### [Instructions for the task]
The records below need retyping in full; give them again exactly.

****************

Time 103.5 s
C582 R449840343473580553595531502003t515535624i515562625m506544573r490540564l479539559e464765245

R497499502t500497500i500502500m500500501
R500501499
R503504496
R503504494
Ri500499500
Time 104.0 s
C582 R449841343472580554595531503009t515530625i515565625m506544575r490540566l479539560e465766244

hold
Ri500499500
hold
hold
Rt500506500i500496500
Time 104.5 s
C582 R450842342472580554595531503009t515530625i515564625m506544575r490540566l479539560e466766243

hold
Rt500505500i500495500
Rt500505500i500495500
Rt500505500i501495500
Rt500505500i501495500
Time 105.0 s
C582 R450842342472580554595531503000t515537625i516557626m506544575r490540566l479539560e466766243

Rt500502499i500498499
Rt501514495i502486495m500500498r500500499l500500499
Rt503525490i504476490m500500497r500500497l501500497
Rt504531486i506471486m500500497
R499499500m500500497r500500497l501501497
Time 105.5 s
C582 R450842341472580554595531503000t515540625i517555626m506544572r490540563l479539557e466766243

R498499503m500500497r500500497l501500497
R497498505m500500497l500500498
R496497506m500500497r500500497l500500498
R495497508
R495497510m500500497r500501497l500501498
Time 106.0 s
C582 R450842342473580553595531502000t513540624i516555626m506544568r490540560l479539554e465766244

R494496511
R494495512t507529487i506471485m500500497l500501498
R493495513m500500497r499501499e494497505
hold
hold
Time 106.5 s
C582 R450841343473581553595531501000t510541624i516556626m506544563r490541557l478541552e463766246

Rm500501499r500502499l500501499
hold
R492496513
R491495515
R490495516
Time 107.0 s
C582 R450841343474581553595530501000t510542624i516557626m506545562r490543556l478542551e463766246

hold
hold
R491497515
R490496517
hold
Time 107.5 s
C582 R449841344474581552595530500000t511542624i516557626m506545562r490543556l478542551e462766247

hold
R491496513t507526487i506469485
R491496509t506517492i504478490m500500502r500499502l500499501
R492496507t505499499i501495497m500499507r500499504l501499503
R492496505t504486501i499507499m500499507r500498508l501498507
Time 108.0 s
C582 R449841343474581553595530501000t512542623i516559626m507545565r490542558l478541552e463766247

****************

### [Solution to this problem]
Time 103.5 s
C582 R449840343473580553595531502003t515535624i515562625m506544573r490540564l479539559e464765245

R497499502t500497500i500502500m500500501
R500501499
R503504496
R503504494
Ri500499500
Time 104.0 s
C582 R449841343472580554595531503009t515530625i515565625m506544575r490540566l479539560e465766244

hold
Ri500499500
hold
hold
Rt500506500i500496500
Time 104.5 s
C582 R450842342472580554595531503009t515530625i515564625m506544575r490540566l479539560e466766243

hold
Rt500505500i500495500
Rt500505500i500495500
Rt500505500i501495500
Rt500505500i501495500
Time 105.0 s
C582 R450842342472580554595531503000t515537625i516557626m506544575r490540566l479539560e466766243

Rt500502499i500498499
Rt501514495i502486495m500500498r500500499l500500499
Rt503525490i504476490m500500497r500500497l501500497
Rt504531486i506471486m500500497
R499499500m500500497r500500497l501501497
Time 105.5 s
C582 R450842341472580554595531503000t515540625i517555626m506544572r490540563l479539557e466766243

R498499503m500500497r500500497l501500497
R497498505m500500497l500500498
R496497506m500500497r500500497l500500498
R495497508
R495497510m500500497r500501497l500501498
Time 106.0 s
C582 R450842342473580553595531502000t513540624i516555626m506544568r490540560l479539554e465766244

R494496511
R494495512t507529487i506471485m500500497l500501498
R493495513m500500497r499501499e494497505
hold
hold
Time 106.5 s
C582 R450841343473581553595531501000t510541624i516556626m506544563r490541557l478541552e463766246

Rm500501499r500502499l500501499
hold
R492496513
R491495515
R490495516
Time 107.0 s
C582 R450841343474581553595530501000t510542624i516557626m506545562r490543556l478542551e463766246

hold
hold
R491497515
R490496517
hold
Time 107.5 s
C582 R449841344474581552595530500000t511542624i516557626m506545562r490543556l478542551e462766247

hold
R491496513t507526487i506469485
R491496509t506517492i504478490m500500502r500499502l500499501
R492496507t505499499i501495497m500499507r500499504l501499503
R492496505t504486501i499507499m500499507r500498508l501498507
Time 108.0 s
C582 R449841343474581553595530501000t512542623i516559626m507545565r490542558l478541552e463766247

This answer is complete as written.